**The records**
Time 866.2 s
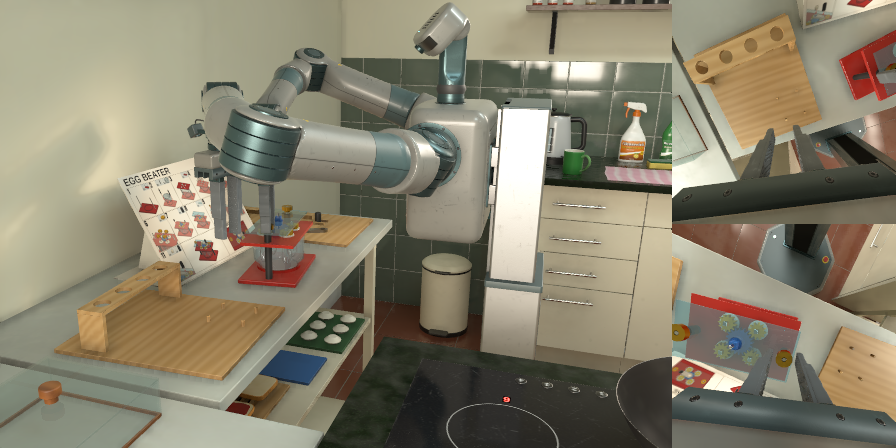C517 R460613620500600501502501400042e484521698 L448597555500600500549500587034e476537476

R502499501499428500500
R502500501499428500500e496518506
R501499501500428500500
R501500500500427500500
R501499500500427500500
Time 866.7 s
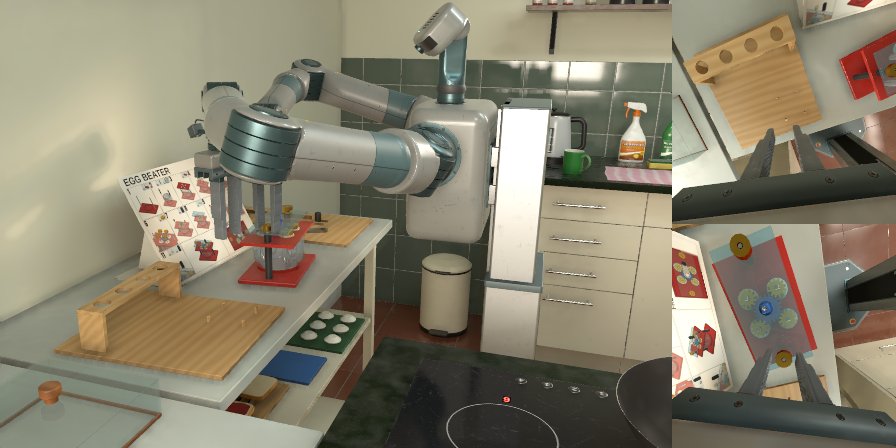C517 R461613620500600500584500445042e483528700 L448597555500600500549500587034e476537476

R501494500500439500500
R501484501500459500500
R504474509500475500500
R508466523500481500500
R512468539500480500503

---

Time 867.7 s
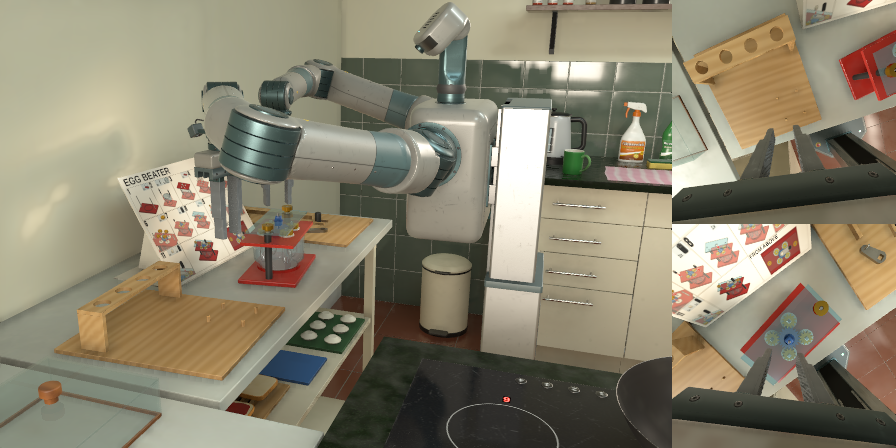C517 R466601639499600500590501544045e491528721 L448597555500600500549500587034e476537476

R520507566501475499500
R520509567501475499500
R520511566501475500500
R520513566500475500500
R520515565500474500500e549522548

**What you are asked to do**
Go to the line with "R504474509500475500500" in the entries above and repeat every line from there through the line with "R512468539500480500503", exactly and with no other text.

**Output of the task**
R504474509500475500500
R508466523500481500500
R512468539500480500503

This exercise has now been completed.